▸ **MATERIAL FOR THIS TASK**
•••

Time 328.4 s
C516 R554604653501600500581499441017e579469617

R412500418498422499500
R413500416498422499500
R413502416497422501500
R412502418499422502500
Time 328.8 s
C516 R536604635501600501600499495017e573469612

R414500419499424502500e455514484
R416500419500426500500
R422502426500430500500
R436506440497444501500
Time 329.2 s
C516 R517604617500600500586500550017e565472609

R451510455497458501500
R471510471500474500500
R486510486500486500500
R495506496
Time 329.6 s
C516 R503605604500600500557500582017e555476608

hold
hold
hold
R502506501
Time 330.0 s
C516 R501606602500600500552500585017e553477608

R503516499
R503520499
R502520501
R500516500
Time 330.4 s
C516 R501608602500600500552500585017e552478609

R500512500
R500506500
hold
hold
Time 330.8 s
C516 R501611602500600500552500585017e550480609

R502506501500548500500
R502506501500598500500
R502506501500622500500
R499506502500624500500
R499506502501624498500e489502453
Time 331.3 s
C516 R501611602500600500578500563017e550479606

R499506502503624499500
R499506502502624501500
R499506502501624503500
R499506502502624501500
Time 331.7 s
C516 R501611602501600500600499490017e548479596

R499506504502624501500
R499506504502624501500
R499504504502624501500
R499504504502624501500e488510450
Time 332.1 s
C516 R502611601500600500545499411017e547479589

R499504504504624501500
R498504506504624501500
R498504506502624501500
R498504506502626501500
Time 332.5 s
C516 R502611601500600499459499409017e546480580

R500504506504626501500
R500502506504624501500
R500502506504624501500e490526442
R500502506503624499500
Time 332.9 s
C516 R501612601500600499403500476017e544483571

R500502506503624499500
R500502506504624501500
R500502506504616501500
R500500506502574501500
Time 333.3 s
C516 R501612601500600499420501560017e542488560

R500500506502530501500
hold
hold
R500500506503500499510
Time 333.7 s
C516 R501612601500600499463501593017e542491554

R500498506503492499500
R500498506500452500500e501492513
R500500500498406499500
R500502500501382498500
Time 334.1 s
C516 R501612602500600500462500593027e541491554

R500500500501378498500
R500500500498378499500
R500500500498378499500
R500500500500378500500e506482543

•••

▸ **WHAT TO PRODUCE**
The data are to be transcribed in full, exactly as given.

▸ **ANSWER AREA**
Time 328.4 s
C516 R554604653501600500581499441017e579469617

R412500418498422499500
R413500416498422499500
R413502416497422501500
R412502418499422502500
Time 328.8 s
C516 R536604635501600501600499495017e573469612

R414500419499424502500e455514484
R416500419500426500500
R422502426500430500500
R436506440497444501500
Time 329.2 s
C516 R517604617500600500586500550017e565472609

R451510455497458501500
R471510471500474500500
R486510486500486500500
R495506496
Time 329.6 s
C516 R503605604500600500557500582017e555476608

hold
hold
hold
R502506501
Time 330.0 s
C516 R501606602500600500552500585017e553477608

R503516499
R503520499
R502520501
R500516500
Time 330.4 s
C516 R501608602500600500552500585017e552478609

R500512500
R500506500
hold
hold
Time 330.8 s
C516 R501611602500600500552500585017e550480609

R502506501500548500500
R502506501500598500500
R502506501500622500500
R499506502500624500500
R499506502501624498500e489502453
Time 331.3 s
C516 R501611602500600500578500563017e550479606

R499506502503624499500
R499506502502624501500
R499506502501624503500
R499506502502624501500
Time 331.7 s
C516 R501611602501600500600499490017e548479596

R499506504502624501500
R499506504502624501500
R499504504502624501500
R499504504502624501500e488510450
Time 332.1 s
C516 R502611601500600500545499411017e547479589

R499504504504624501500
R498504506504624501500
R498504506502624501500
R498504506502626501500
Time 332.5 s
C516 R502611601500600499459499409017e546480580

R500504506504626501500
R500502506504624501500
R500502506504624501500e490526442
R500502506503624499500
Time 332.9 s
C516 R501612601500600499403500476017e544483571

R500502506503624499500
R500502506504624501500
R500502506504616501500
R500500506502574501500
Time 333.3 s
C516 R501612601500600499420501560017e542488560

R500500506502530501500
hold
hold
R500500506503500499510
Time 333.7 s
C516 R501612601500600499463501593017e542491554

R500498506503492499500
R500498506500452500500e501492513
R500500500498406499500
R500502500501382498500
Time 334.1 s
C516 R501612602500600500462500593027e541491554

R500500500501378498500
R500500500498378499500
R500500500498378499500
R500500500500378500500e506482543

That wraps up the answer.